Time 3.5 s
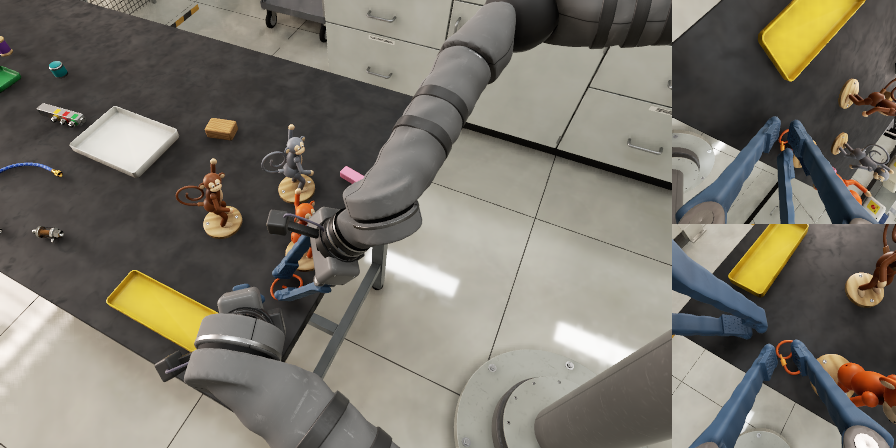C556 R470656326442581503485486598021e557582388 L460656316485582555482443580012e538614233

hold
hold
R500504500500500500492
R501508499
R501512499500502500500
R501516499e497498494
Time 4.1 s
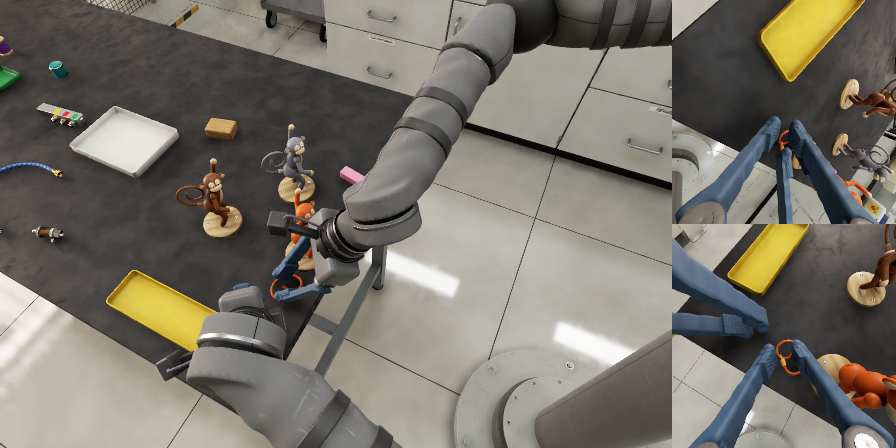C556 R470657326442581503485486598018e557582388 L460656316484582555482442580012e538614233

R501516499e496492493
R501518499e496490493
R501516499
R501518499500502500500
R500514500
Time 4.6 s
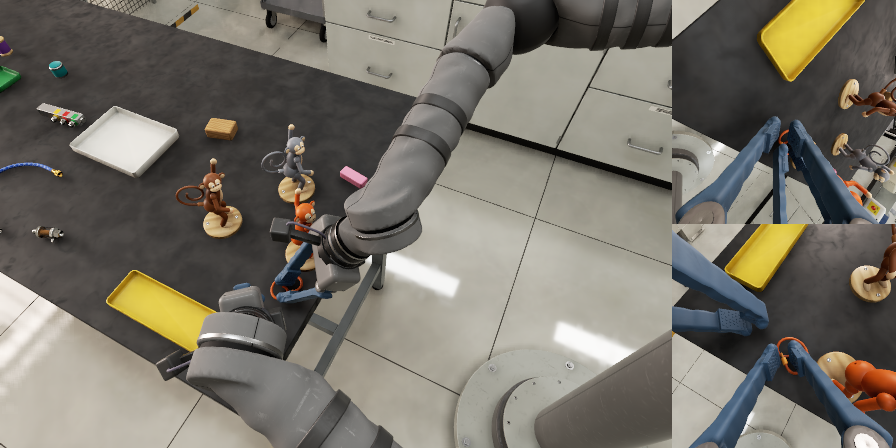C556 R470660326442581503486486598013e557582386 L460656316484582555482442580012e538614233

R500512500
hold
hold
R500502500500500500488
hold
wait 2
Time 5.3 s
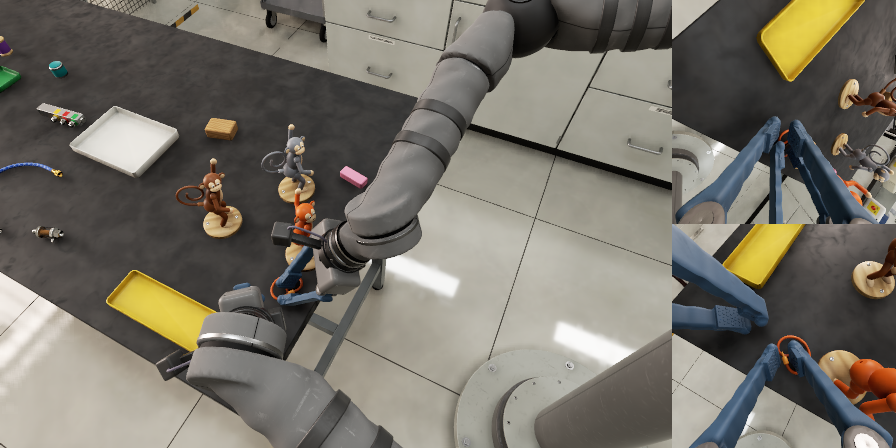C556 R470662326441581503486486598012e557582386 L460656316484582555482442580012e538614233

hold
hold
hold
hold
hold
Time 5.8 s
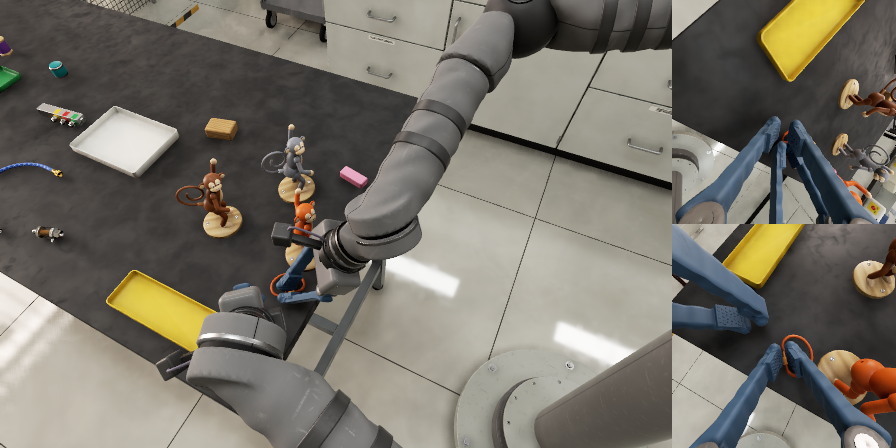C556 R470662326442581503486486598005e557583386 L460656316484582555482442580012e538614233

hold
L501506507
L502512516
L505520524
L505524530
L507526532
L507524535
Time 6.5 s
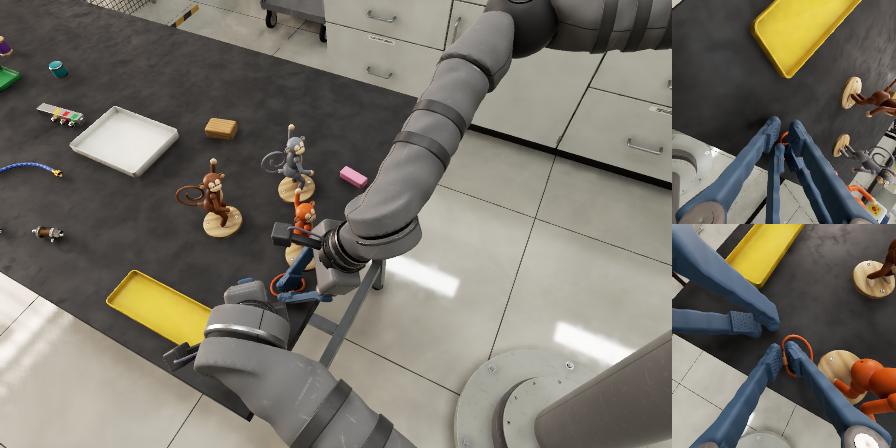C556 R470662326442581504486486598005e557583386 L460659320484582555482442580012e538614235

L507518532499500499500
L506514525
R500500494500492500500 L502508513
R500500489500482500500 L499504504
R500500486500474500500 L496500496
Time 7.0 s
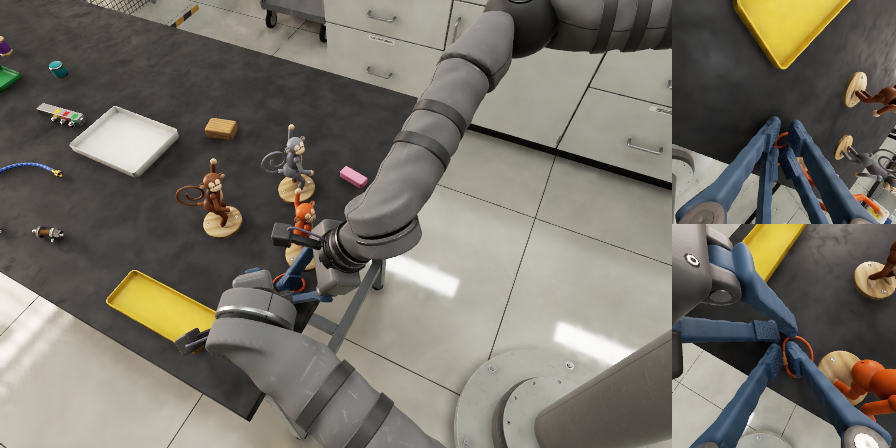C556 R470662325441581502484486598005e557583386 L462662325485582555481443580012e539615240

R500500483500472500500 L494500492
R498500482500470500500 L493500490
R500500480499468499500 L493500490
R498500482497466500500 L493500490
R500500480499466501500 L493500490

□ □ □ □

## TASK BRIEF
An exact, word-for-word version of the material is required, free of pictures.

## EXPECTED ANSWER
Time 3.5 s
C556 R470656326442581503485486598021e557582388 L460656316485582555482443580012e538614233

hold
hold
R500504500500500500492
R501508499
R501512499500502500500
R501516499e497498494
Time 4.1 s
C556 R470657326442581503485486598018e557582388 L460656316484582555482442580012e538614233

R501516499e496492493
R501518499e496490493
R501516499
R501518499500502500500
R500514500
Time 4.6 s
C556 R470660326442581503486486598013e557582386 L460656316484582555482442580012e538614233

R500512500
hold
hold
R500502500500500500488
hold
wait 2
Time 5.3 s
C556 R470662326441581503486486598012e557582386 L460656316484582555482442580012e538614233

hold
hold
hold
hold
hold
Time 5.8 s
C556 R470662326442581503486486598005e557583386 L460656316484582555482442580012e538614233

hold
L501506507
L502512516
L505520524
L505524530
L507526532
L507524535
Time 6.5 s
C556 R470662326442581504486486598005e557583386 L460659320484582555482442580012e538614235

L507518532499500499500
L506514525
R500500494500492500500 L502508513
R500500489500482500500 L499504504
R500500486500474500500 L496500496
Time 7.0 s
C556 R470662325441581502484486598005e557583386 L462662325485582555481443580012e539615240

R500500483500472500500 L494500492
R498500482500470500500 L493500490
R500500480499468499500 L493500490
R498500482497466500500 L493500490
R500500480499466501500 L493500490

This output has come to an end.